IEEE/ACM Trans Comput Biol Bioinform. 2022 Jul-Aug;19(4):2197-2207. doi: 10.1109/TCBB.2021.3065535. Epub 2022 Aug 8.
Detecting predictive biomarkers from multi-omics data is important for precision medicine, to improve diagnostics of complex diseases and for better treatments. This needs substantial experimental efforts that are made difficult by the heterogeneity of cell lines and huge cost. An effective solution is to build a computational model over the diverse omics data, including genomic, molecular, and environmental information. However, choosing informative and reliable data sources from among the different types of data is a challenging problem. We propose DIVERSE, a framework of Bayesian importance-weighted tri- and bi-matrix factorization(DIVERSE3 or DIVERSE2) to predict drug responses from data of cell lines, drugs, and gene interactions. DIVERSE integrates the data sources systematically, in a step-wise manner, examining the importance of each added data set in turn. More specifically, we sequentially integrate five different data sets, which have not all been combined in earlier bioinformatic methods for predicting drug responses. Empirical experiments show that DIVERSE clearly outperformed five other methods including three state-of-the-art approaches, under cross-validation, particularly in out-of-matrix prediction, which is closer to the setting of real use cases and more challenging than simpler in-matrix prediction. Additionally, case studies for discovering new drugs further confirmed the performance advantage of DIVERSE.
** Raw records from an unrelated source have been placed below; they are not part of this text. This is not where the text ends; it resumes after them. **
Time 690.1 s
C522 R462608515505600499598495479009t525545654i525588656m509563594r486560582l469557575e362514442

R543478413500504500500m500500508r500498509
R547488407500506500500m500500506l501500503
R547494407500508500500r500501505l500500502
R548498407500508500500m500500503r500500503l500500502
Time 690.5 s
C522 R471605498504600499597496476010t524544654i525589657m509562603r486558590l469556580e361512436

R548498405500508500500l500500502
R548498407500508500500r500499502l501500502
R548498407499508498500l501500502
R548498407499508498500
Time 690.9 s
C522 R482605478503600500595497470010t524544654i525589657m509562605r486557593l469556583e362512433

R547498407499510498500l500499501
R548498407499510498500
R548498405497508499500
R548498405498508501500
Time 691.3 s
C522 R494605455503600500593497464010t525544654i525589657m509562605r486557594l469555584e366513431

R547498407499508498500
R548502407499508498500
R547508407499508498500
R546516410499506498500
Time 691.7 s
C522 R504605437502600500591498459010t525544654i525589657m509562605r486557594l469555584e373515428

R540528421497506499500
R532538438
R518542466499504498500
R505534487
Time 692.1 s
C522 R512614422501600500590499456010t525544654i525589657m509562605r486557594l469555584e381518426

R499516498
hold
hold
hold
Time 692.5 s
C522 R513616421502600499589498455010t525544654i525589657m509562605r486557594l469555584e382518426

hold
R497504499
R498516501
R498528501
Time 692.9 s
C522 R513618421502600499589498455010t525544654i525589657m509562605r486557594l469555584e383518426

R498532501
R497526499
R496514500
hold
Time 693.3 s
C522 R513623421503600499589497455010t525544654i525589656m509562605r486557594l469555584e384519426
从多组学数据中检测预测性生物标志物对于精准医学非常重要,可以改善复杂疾病的诊断,并提供更好的治疗方法。这需要大量的实验工作,但细胞系的异质性和巨大的成本使得这些工作变得困难。一个有效的解决方案是在包括基因组、分子和环境信息在内的各种组学数据上构建计算模型。然而,从不同类型的数据中选择有信息和可靠的数据来源是一个具有挑战性的问题。我们提出了 DIVERSE,这是一个基于贝叶斯重要性加权三矩阵和双矩阵分解(DIVERSE3 或 DIVERSE2)的框架,用于从细胞系、药物和基因相互作用的数据中预测药物反应。DIVERSE 系统地整合了数据源,逐步检查每个添加数据集的重要性。更具体地说,我们依次整合了五个不同的数据集,这些数据集在以前用于预测药物反应的生物信息学方法中没有全部组合在一起。实证实验表明,在交叉验证中,DIVERSE 明显优于其他五种方法,包括三种最先进的方法,特别是在矩阵外预测方面,它更接近实际用例的设置,比简单的矩阵内预测更具挑战性。此外,用于发现新药的案例研究进一步证实了 DIVERSE 的性能优势。